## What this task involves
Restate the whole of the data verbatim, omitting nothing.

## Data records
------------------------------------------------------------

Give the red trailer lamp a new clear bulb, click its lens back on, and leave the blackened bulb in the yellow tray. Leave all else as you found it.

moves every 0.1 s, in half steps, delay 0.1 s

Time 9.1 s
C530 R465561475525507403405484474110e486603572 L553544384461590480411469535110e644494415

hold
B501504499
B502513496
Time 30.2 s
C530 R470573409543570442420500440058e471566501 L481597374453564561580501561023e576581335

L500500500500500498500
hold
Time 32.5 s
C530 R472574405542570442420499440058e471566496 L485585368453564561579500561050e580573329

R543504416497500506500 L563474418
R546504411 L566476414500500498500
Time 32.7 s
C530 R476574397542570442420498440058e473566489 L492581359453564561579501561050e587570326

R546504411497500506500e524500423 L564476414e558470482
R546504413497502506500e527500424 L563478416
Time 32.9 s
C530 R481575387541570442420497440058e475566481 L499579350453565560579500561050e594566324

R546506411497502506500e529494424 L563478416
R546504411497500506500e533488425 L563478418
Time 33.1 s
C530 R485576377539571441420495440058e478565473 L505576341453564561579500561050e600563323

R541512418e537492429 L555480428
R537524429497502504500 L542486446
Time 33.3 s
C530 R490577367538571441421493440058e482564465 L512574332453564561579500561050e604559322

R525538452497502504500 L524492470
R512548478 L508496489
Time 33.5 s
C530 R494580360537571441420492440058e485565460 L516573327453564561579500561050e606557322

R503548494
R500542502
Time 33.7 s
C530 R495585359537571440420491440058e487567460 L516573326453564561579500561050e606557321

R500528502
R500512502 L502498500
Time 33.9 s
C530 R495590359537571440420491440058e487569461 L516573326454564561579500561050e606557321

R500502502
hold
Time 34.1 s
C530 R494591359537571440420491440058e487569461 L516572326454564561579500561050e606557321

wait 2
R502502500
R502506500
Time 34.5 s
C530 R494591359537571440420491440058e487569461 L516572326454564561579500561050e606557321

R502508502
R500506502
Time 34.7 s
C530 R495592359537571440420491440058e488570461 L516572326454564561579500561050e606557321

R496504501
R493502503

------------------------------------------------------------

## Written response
Give the red trailer lamp a new clear bulb, click its lens back on, and leave the blackened bulb in the yellow tray. Leave all else as you found it.

moves every 0.1 s, in half steps, delay 0.1 s

Time 9.1 s
C530 R465561475525507403405484474110e486603572 L553544384461590480411469535110e644494415

hold
B501504499
B502513496
Time 30.2 s
C530 R470573409543570442420500440058e471566501 L481597374453564561580501561023e576581335

L500500500500500498500
hold
Time 32.5 s
C530 R472574405542570442420499440058e471566496 L485585368453564561579500561050e580573329

R543504416497500506500 L563474418
R546504411 L566476414500500498500
Time 32.7 s
C530 R476574397542570442420498440058e473566489 L492581359453564561579501561050e587570326

R546504411497500506500e524500423 L564476414e558470482
R546504413497502506500e527500424 L563478416
Time 32.9 s
C530 R481575387541570442420497440058e475566481 L499579350453565560579500561050e594566324

R546506411497502506500e529494424 L563478416
R546504411497500506500e533488425 L563478418
Time 33.1 s
C530 R485576377539571441420495440058e478565473 L505576341453564561579500561050e600563323

R541512418e537492429 L555480428
R537524429497502504500 L542486446
Time 33.3 s
C530 R490577367538571441421493440058e482564465 L512574332453564561579500561050e604559322

R525538452497502504500 L524492470
R512548478 L508496489
Time 33.5 s
C530 R494580360537571441420492440058e485565460 L516573327453564561579500561050e606557322

R503548494
R500542502
Time 33.7 s
C530 R495585359537571440420491440058e487567460 L516573326453564561579500561050e606557321

R500528502
R500512502 L502498500
Time 33.9 s
C530 R495590359537571440420491440058e487569461 L516573326454564561579500561050e606557321

R500502502
hold
Time 34.1 s
C530 R494591359537571440420491440058e487569461 L516572326454564561579500561050e606557321

wait 2
R502502500
R502506500
Time 34.5 s
C530 R494591359537571440420491440058e487569461 L516572326454564561579500561050e606557321

R502508502
R500506502
Time 34.7 s
C530 R495592359537571440420491440058e488570461 L516572326454564561579500561050e606557321

R496504501
R493502503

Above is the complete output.